Is this a concern for the uC pin that will cause damage? 

  • Put a resistor in series to limit the inrush.

  • What should the target current limit be for designing that resistor? Does it need to be 6mA, or is that a continuous rating, does the micro have any protections in place? A resistor will limit the voltage available at the on board accelerometer. 

  • I doubt that you will get an answer from TI, since it is a complex interaction between the resistance's, capacitance's and drain resistance of the PMOS. The spec calls out a max drop of 0.4 V at 6mA, which says that the drain resistance can be as high as 66 ohms.

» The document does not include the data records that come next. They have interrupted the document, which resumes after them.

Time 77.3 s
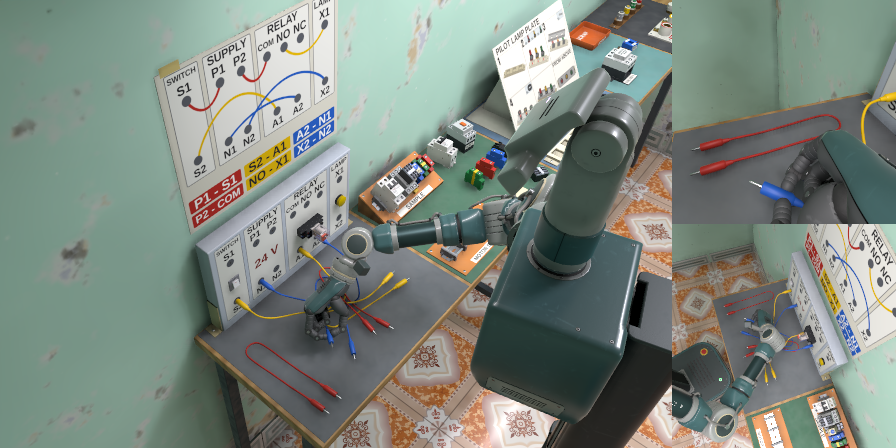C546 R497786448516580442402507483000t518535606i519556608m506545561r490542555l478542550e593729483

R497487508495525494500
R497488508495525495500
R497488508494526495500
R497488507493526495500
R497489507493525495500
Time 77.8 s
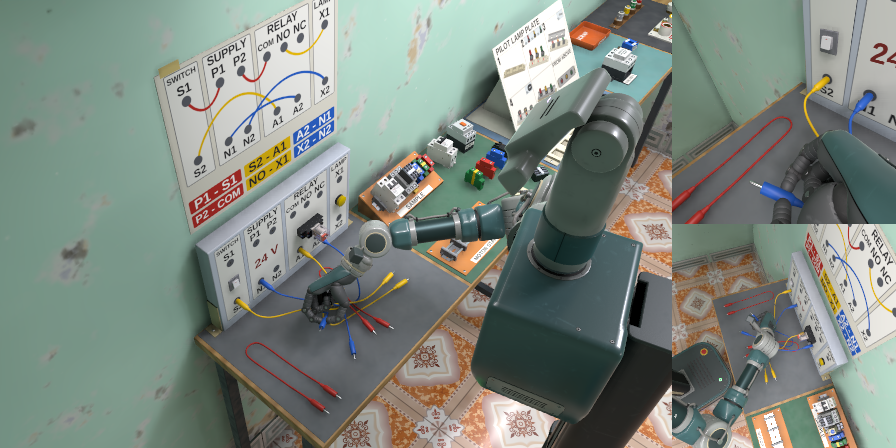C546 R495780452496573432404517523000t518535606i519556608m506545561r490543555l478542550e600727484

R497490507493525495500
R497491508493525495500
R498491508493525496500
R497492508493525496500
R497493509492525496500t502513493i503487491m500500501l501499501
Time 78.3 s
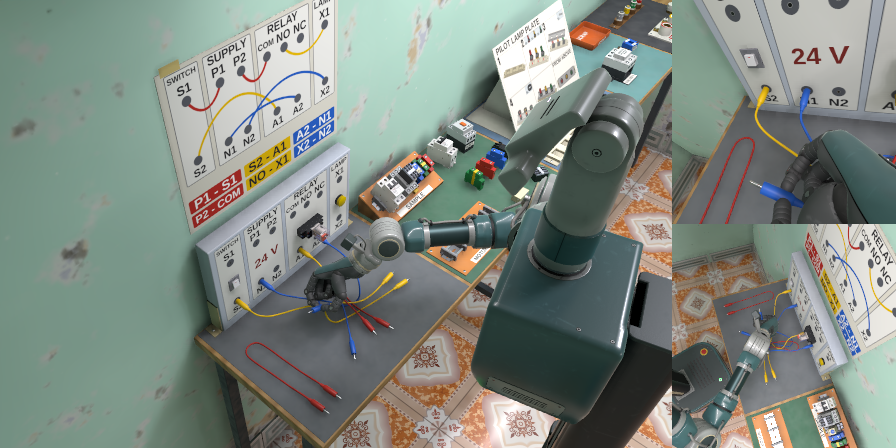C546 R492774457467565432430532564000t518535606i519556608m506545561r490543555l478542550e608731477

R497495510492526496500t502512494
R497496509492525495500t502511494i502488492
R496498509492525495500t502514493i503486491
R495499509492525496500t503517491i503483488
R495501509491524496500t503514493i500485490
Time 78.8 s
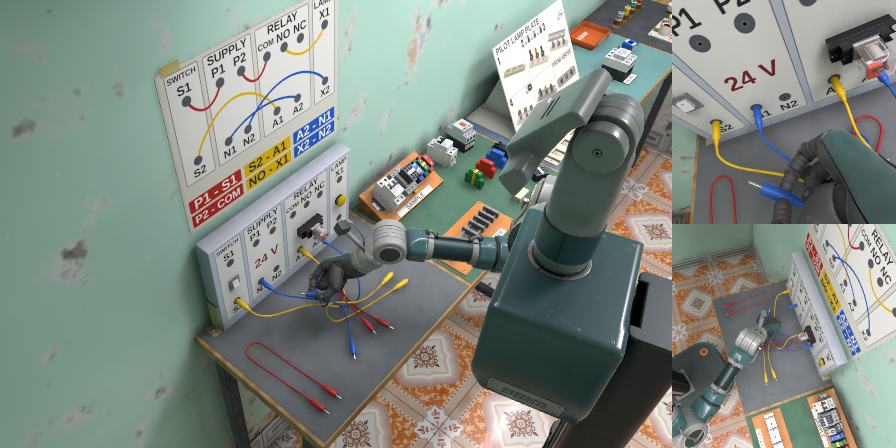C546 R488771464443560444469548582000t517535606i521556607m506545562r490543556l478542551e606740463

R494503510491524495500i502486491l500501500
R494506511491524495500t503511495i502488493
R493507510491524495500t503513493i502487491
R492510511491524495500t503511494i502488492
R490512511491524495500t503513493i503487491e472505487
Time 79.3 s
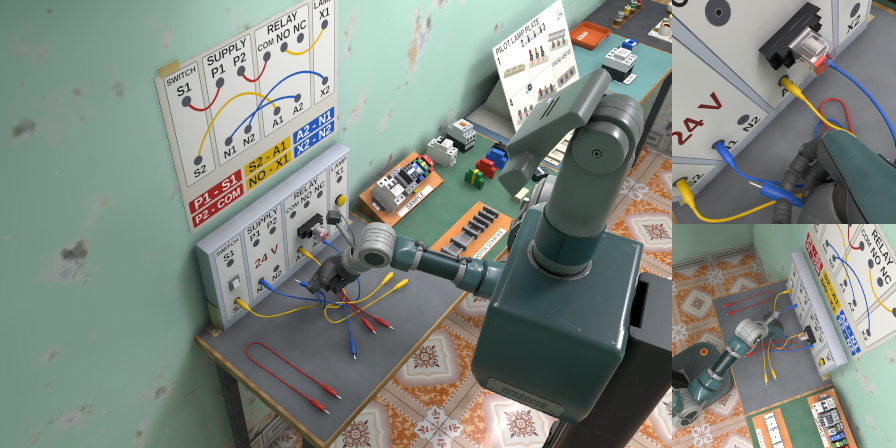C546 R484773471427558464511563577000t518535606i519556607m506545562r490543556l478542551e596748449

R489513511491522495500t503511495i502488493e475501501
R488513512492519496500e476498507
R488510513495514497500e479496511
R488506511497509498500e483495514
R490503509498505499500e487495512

  • Hi Stephan, I agree with Keith that this involves a lot of interactions and complexity, but a few things you could try:

    • Add a Series Resistor: Place a to resistor in series with the line connecting the microcontroller pin to the capacitor (maybe 100Ω - 300Ω). This limits the peak current which is much closer to a survivable level, and the time constant is short enough for fast switching. (As Keith mentioned below)
    • Use a Dedicated Load Switch: Use a small, low-current load switch (like a TI TPS229xx) to turn on the power to the accelerometer. This provides controlled turn-on (slew rate control) and avoids inrush on the I/O lines entirely.
    • Reduce Capacitance: If possible, reduce the 10µF capacitor to a smaller value (e.g., 1µF or 4.7µF), though this may not be possible if you start seeing the accelerometer not working as intended.